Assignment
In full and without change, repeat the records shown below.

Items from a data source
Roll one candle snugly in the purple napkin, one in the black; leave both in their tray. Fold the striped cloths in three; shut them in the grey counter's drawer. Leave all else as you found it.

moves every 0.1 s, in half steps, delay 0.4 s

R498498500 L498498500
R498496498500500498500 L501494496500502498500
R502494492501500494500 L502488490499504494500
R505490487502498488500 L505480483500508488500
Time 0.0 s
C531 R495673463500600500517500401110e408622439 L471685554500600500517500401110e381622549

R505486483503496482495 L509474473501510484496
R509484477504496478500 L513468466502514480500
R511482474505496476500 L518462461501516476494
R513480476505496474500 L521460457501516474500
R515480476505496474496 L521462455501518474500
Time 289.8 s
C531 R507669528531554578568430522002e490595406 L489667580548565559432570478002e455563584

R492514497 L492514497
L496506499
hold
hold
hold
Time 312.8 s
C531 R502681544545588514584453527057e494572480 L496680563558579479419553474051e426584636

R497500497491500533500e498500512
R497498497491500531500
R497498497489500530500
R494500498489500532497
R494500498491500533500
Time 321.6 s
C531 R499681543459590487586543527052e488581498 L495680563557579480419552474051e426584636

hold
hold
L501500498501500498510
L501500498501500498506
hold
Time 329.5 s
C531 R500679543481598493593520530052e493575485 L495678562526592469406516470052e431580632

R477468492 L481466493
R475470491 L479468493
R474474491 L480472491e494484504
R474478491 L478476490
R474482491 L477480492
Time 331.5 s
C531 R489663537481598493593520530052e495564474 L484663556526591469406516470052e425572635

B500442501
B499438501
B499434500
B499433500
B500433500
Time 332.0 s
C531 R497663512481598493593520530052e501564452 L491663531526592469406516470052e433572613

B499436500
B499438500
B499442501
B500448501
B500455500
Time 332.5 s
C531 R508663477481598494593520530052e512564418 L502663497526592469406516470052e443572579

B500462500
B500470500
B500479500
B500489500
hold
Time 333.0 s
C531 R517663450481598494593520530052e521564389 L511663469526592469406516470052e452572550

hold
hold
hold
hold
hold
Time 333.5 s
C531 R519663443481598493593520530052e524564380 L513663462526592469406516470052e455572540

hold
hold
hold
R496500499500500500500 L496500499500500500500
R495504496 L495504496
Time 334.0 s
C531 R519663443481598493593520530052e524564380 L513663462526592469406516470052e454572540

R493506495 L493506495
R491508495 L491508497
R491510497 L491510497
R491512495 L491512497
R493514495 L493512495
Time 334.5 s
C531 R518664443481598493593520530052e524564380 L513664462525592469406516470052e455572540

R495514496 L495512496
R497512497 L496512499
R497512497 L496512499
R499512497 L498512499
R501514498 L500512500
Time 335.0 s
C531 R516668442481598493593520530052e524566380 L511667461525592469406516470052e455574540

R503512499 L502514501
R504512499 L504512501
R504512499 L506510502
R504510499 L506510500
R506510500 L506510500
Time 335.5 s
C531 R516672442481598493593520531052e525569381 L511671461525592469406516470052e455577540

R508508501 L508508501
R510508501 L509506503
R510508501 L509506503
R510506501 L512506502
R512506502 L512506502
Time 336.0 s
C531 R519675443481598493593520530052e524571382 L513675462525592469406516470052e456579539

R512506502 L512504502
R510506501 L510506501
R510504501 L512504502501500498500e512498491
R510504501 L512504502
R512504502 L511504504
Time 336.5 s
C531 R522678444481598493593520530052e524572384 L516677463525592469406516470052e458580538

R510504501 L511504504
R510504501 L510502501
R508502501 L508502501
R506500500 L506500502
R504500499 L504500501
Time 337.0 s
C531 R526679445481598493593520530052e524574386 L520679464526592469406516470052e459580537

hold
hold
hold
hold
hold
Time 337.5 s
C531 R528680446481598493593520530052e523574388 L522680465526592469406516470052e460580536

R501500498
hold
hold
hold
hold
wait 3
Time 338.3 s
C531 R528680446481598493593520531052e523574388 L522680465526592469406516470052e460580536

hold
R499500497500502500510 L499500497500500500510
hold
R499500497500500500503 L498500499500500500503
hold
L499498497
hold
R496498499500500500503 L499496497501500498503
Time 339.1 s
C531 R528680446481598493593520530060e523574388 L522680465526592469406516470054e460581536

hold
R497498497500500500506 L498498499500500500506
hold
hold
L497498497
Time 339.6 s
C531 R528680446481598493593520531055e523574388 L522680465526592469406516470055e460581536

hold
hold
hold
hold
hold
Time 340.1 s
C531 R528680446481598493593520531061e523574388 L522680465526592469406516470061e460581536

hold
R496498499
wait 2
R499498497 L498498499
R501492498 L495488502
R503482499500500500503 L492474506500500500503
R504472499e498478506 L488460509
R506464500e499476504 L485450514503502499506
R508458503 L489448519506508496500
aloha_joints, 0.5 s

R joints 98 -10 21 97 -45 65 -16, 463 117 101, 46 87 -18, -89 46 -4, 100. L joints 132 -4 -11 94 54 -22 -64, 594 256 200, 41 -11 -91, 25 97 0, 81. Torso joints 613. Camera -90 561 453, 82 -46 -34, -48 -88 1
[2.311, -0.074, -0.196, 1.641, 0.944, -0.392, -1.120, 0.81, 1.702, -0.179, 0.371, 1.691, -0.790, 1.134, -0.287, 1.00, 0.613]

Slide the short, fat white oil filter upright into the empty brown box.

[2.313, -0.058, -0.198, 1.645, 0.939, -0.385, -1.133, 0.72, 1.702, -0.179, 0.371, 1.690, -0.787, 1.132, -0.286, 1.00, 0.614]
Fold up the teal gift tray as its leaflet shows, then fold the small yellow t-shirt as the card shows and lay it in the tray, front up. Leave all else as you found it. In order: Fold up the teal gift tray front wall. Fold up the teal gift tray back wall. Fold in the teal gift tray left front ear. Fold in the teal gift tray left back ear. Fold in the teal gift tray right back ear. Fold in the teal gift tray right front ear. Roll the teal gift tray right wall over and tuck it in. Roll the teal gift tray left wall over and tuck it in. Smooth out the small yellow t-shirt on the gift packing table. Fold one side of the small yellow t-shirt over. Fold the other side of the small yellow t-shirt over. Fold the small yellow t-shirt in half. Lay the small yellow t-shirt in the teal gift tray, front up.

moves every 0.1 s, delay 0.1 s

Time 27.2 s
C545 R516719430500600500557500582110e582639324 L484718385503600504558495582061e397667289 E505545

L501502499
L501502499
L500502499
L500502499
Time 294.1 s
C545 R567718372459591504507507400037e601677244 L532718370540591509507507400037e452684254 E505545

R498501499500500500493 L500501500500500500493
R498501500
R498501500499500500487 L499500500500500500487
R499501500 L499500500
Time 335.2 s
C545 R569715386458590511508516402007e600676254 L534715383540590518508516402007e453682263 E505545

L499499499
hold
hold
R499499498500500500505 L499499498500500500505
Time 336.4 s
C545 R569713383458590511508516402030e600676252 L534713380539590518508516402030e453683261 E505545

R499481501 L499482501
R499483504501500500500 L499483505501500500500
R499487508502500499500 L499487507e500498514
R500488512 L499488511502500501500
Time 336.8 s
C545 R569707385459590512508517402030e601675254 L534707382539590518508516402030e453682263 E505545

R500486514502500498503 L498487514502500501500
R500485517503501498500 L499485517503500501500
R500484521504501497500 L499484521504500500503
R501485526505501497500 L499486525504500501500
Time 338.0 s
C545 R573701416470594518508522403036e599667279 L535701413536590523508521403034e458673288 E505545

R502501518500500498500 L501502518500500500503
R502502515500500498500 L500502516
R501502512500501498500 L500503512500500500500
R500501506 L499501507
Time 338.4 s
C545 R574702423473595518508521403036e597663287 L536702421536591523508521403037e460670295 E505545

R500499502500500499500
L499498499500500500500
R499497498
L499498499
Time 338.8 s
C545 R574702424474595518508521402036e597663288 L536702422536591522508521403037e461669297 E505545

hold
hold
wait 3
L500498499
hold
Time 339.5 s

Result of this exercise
Roll one candle snugly in the purple napkin, one in the black; leave both in their tray. Fold the striped cloths in three; shut them in the grey counter's drawer. Leave all else as you found it.

moves every 0.1 s, in half steps, delay 0.4 s

R498498500 L498498500
R498496498500500498500 L501494496500502498500
R502494492501500494500 L502488490499504494500
R505490487502498488500 L505480483500508488500
Time 0.0 s
C531 R495673463500600500517500401110e408622439 L471685554500600500517500401110e381622549

R505486483503496482495 L509474473501510484496
R509484477504496478500 L513468466502514480500
R511482474505496476500 L518462461501516476494
R513480476505496474500 L521460457501516474500
R515480476505496474496 L521462455501518474500
Time 289.8 s
C531 R507669528531554578568430522002e490595406 L489667580548565559432570478002e455563584

R492514497 L492514497
L496506499
hold
hold
hold
Time 312.8 s
C531 R502681544545588514584453527057e494572480 L496680563558579479419553474051e426584636

R497500497491500533500e498500512
R497498497491500531500
R497498497489500530500
R494500498489500532497
R494500498491500533500
Time 321.6 s
C531 R499681543459590487586543527052e488581498 L495680563557579480419552474051e426584636

hold
hold
L501500498501500498510
L501500498501500498506
hold
Time 329.5 s
C531 R500679543481598493593520530052e493575485 L495678562526592469406516470052e431580632

R477468492 L481466493
R475470491 L479468493
R474474491 L480472491e494484504
R474478491 L478476490
R474482491 L477480492
Time 331.5 s
C531 R489663537481598493593520530052e495564474 L484663556526591469406516470052e425572635

B500442501
B499438501
B499434500
B499433500
B500433500
Time 332.0 s
C531 R497663512481598493593520530052e501564452 L491663531526592469406516470052e433572613

B499436500
B499438500
B499442501
B500448501
B500455500
Time 332.5 s
C531 R508663477481598494593520530052e512564418 L502663497526592469406516470052e443572579

B500462500
B500470500
B500479500
B500489500
hold
Time 333.0 s
C531 R517663450481598494593520530052e521564389 L511663469526592469406516470052e452572550

hold
hold
hold
hold
hold
Time 333.5 s
C531 R519663443481598493593520530052e524564380 L513663462526592469406516470052e455572540

hold
hold
hold
R496500499500500500500 L496500499500500500500
R495504496 L495504496
Time 334.0 s
C531 R519663443481598493593520530052e524564380 L513663462526592469406516470052e454572540

R493506495 L493506495
R491508495 L491508497
R491510497 L491510497
R491512495 L491512497
R493514495 L493512495
Time 334.5 s
C531 R518664443481598493593520530052e524564380 L513664462525592469406516470052e455572540

R495514496 L495512496
R497512497 L496512499
R497512497 L496512499
R499512497 L498512499
R501514498 L500512500
Time 335.0 s
C531 R516668442481598493593520530052e524566380 L511667461525592469406516470052e455574540

R503512499 L502514501
R504512499 L504512501
R504512499 L506510502
R504510499 L506510500
R506510500 L506510500
Time 335.5 s
C531 R516672442481598493593520531052e525569381 L511671461525592469406516470052e455577540

R508508501 L508508501
R510508501 L509506503
R510508501 L509506503
R510506501 L512506502
R512506502 L512506502
Time 336.0 s
C531 R519675443481598493593520530052e524571382 L513675462525592469406516470052e456579539

R512506502 L512504502
R510506501 L510506501
R510504501 L512504502501500498500e512498491
R510504501 L512504502
R512504502 L511504504
Time 336.5 s
C531 R522678444481598493593520530052e524572384 L516677463525592469406516470052e458580538

R510504501 L511504504
R510504501 L510502501
R508502501 L508502501
R506500500 L506500502
R504500499 L504500501
Time 337.0 s
C531 R526679445481598493593520530052e524574386 L520679464526592469406516470052e459580537

hold
hold
hold
hold
hold
Time 337.5 s
C531 R528680446481598493593520530052e523574388 L522680465526592469406516470052e460580536

R501500498
hold
hold
hold
hold
wait 3
Time 338.3 s
C531 R528680446481598493593520531052e523574388 L522680465526592469406516470052e460580536

hold
R499500497500502500510 L499500497500500500510
hold
R499500497500500500503 L498500499500500500503
hold
L499498497
hold
R496498499500500500503 L499496497501500498503
Time 339.1 s
C531 R528680446481598493593520530060e523574388 L522680465526592469406516470054e460581536

hold
R497498497500500500506 L498498499500500500506
hold
hold
L497498497
Time 339.6 s
C531 R528680446481598493593520531055e523574388 L522680465526592469406516470055e460581536

hold
hold
hold
hold
hold
Time 340.1 s
C531 R528680446481598493593520531061e523574388 L522680465526592469406516470061e460581536

hold
R496498499
wait 2
R499498497 L498498499
R501492498 L495488502
R503482499500500500503 L492474506500500500503
R504472499e498478506 L488460509
R506464500e499476504 L485450514503502499506
R508458503 L489448519506508496500
aloha_joints, 0.5 s

R joints 98 -10 21 97 -45 65 -16, 463 117 101, 46 87 -18, -89 46 -4, 100. L joints 132 -4 -11 94 54 -22 -64, 594 256 200, 41 -11 -91, 25 97 0, 81. Torso joints 613. Camera -90 561 453, 82 -46 -34, -48 -88 1
[2.311, -0.074, -0.196, 1.641, 0.944, -0.392, -1.120, 0.81, 1.702, -0.179, 0.371, 1.691, -0.790, 1.134, -0.287, 1.00, 0.613]

Slide the short, fat white oil filter upright into the empty brown box.

[2.313, -0.058, -0.198, 1.645, 0.939, -0.385, -1.133, 0.72, 1.702, -0.179, 0.371, 1.690, -0.787, 1.132, -0.286, 1.00, 0.614]
Fold up the teal gift tray as its leaflet shows, then fold the small yellow t-shirt as the card shows and lay it in the tray, front up. Leave all else as you found it. In order: Fold up the teal gift tray front wall. Fold up the teal gift tray back wall. Fold in the teal gift tray left front ear. Fold in the teal gift tray left back ear. Fold in the teal gift tray right back ear. Fold in the teal gift tray right front ear. Roll the teal gift tray right wall over and tuck it in. Roll the teal gift tray left wall over and tuck it in. Smooth out the small yellow t-shirt on the gift packing table. Fold one side of the small yellow t-shirt over. Fold the other side of the small yellow t-shirt over. Fold the small yellow t-shirt in half. Lay the small yellow t-shirt in the teal gift tray, front up.

moves every 0.1 s, delay 0.1 s

Time 27.2 s
C545 R516719430500600500557500582110e582639324 L484718385503600504558495582061e397667289 E505545

L501502499
L501502499
L500502499
L500502499
Time 294.1 s
C545 R567718372459591504507507400037e601677244 L532718370540591509507507400037e452684254 E505545

R498501499500500500493 L500501500500500500493
R498501500
R498501500499500500487 L499500500500500500487
R499501500 L499500500
Time 335.2 s
C545 R569715386458590511508516402007e600676254 L534715383540590518508516402007e453682263 E505545

L499499499
hold
hold
R499499498500500500505 L499499498500500500505
Time 336.4 s
C545 R569713383458590511508516402030e600676252 L534713380539590518508516402030e453683261 E505545

R499481501 L499482501
R499483504501500500500 L499483505501500500500
R499487508502500499500 L499487507e500498514
R500488512 L499488511502500501500
Time 336.8 s
C545 R569707385459590512508517402030e601675254 L534707382539590518508516402030e453682263 E505545

R500486514502500498503 L498487514502500501500
R500485517503501498500 L499485517503500501500
R500484521504501497500 L499484521504500500503
R501485526505501497500 L499486525504500501500
Time 338.0 s
C545 R573701416470594518508522403036e599667279 L535701413536590523508521403034e458673288 E505545

R502501518500500498500 L501502518500500500503
R502502515500500498500 L500502516
R501502512500501498500 L500503512500500500500
R500501506 L499501507
Time 338.4 s
C545 R574702423473595518508521403036e597663287 L536702421536591523508521403037e460670295 E505545

R500499502500500499500
L499498499500500500500
R499497498
L499498499
Time 338.8 s
C545 R574702424474595518508521402036e597663288 L536702422536591522508521403037e461669297 E505545

hold
hold
wait 3
L500498499
hold
Time 339.5 s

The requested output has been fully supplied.